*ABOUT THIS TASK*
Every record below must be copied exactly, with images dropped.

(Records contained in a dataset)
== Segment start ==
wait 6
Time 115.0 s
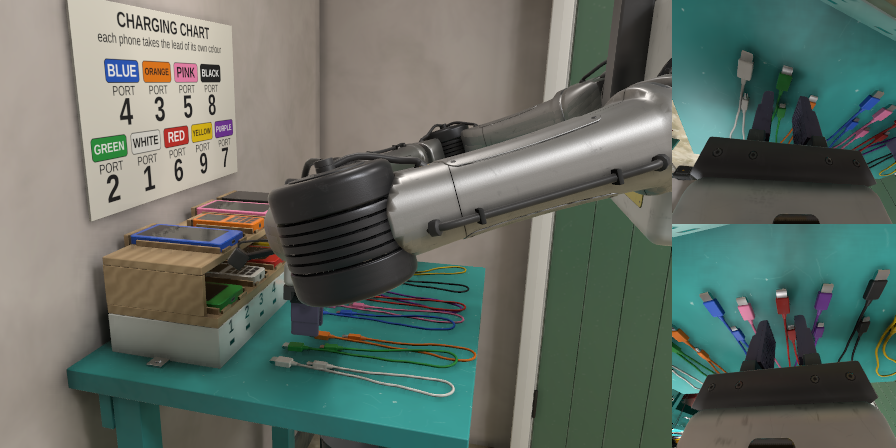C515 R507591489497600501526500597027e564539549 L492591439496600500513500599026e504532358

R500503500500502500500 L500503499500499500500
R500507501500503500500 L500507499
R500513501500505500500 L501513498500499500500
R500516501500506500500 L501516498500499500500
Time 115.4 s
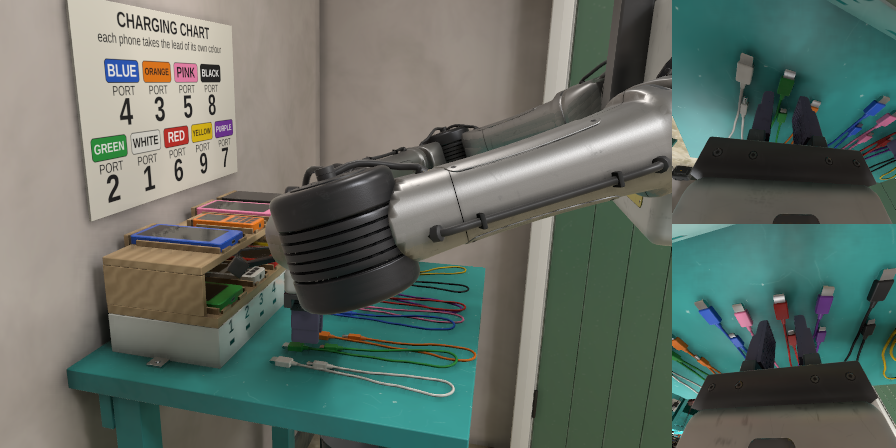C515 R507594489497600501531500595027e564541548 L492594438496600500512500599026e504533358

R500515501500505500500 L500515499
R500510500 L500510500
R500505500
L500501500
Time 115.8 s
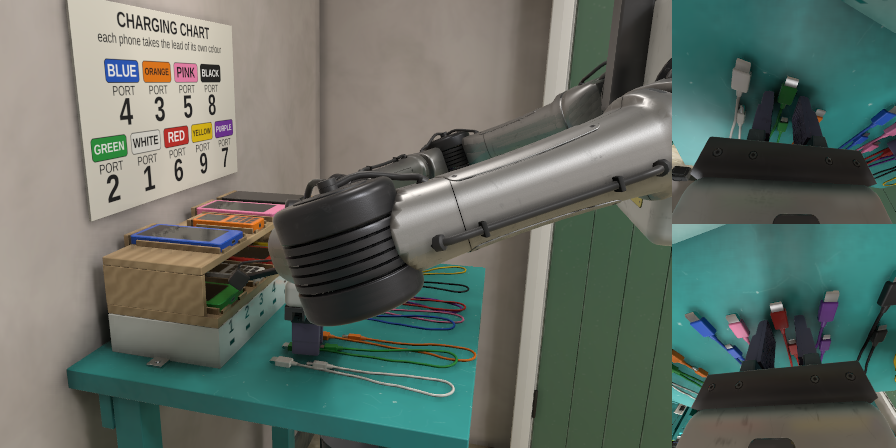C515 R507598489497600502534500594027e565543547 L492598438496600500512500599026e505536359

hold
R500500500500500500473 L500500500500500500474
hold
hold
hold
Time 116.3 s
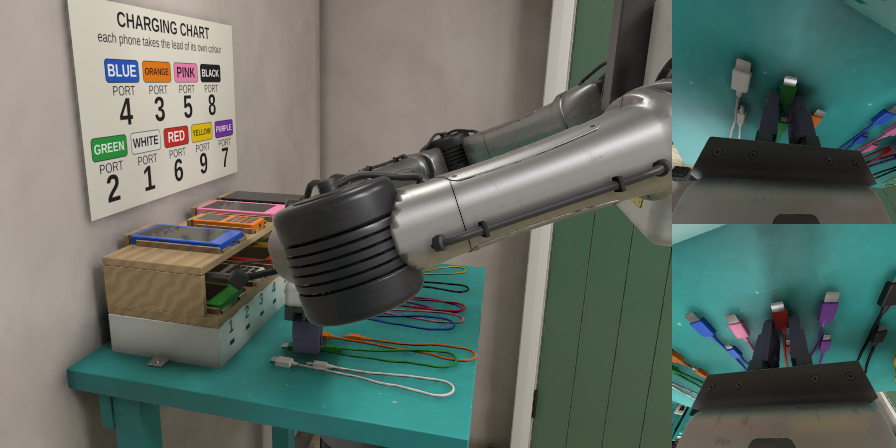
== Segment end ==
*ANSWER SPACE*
wait 6
Time 115.0 s
C515 R507591489497600501526500597027e564539549 L492591439496600500513500599026e504532358

R500503500500502500500 L500503499500499500500
R500507501500503500500 L500507499
R500513501500505500500 L501513498500499500500
R500516501500506500500 L501516498500499500500
Time 115.4 s
C515 R507594489497600501531500595027e564541548 L492594438496600500512500599026e504533358

R500515501500505500500 L500515499
R500510500 L500510500
R500505500
L500501500
Time 115.8 s
C515 R507598489497600502534500594027e565543547 L492598438496600500512500599026e505536359

hold
R500500500500500500473 L500500500500500500474
hold
hold
hold
Time 116.3 s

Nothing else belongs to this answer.